People received a service that responded to their individual needs and was person centred. People’s needs were properly assessed, and their assessments and support plans were regularly reviewed to ensure they were relevant. The provider responded to people’s aspirations for more independence and their wishes to access community resources, such as regular visits to gyms, cinemas and shopping centres. People were confident about how to make a complaint and relatives said they thought complaints would be dealt with in an open and fair manner.

People received a service that was managed well by the registered manager and other members of the management team. The provider held a clear vision and values that were shaped by people’s contributions to their current strategy plan, and understood by people, relatives and staff.

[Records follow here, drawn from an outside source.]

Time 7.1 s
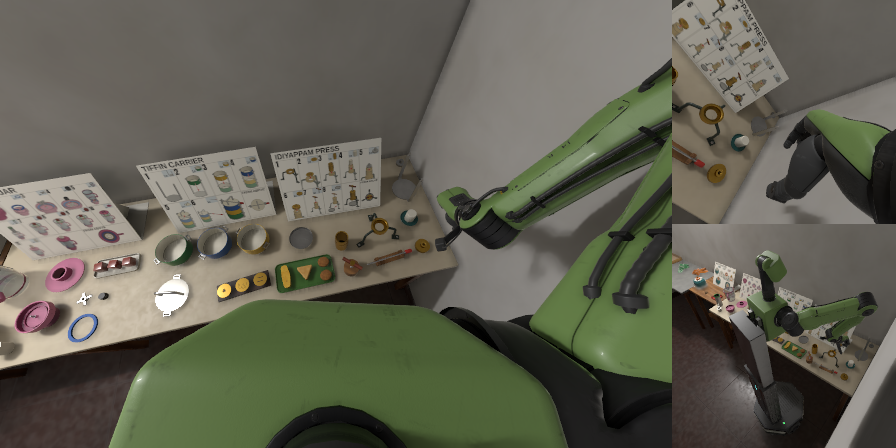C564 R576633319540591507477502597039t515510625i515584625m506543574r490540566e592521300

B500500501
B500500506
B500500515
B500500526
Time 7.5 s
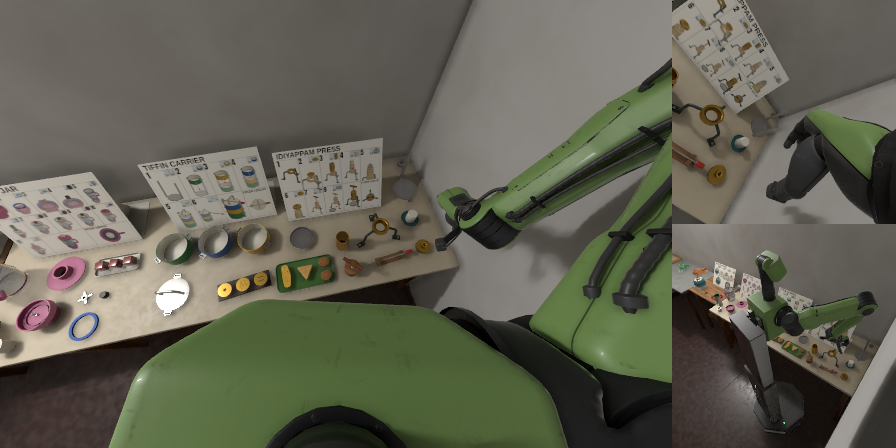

There were systems in place to regularly monitor the quality of the service and identify areas for improvement.

Inspection carried out on 24 February 2014

During a routine inspection

The registered manager told us that staff would obtain consent from people before providing them with care and support.

We spoke with the relatives of two people who used the service as people who used the service were able to verbalise their needs. One person told us "I would not say the care is great but it is good. We get on with the staff and my relative is happy." Another persons relative said "The actual support staff are very good, most have been there for a significant period of time. They do a wonderful job."

We spoke with two members of staff who told us that they worked with social workers, people's family members, psychiatrists and psychologists to meet people's needs

The provider had a recruitment and selection procedure in place which provided clear direction on all aspects of the recruitment process.

Arrangements were in place for responding to complaints. One person said that they had made complaints about the service and these had been dealt with.

Inspection carried out on 30 April 2012

During a routine inspection

People who use the service and relatives made positive comments about the service in the quality questionnaires that the service sent to them. We did not speak directly to them.

Carers and families are involved in daily decision-making about care provided and feel respected. They said staff were generally approachable, listen to their views, act on them and treat them with respect.

Some commented that the management are in regular contact, sometimes visit them, always ask them what they need and they feel they are getting the service they want. They said it was regularly reviewed, updated and delivered on time.

They found staff friendly, competent and prepared to adapt their working methods to provide a good level quality of service.

They are also aware of how to make a complaint and who to.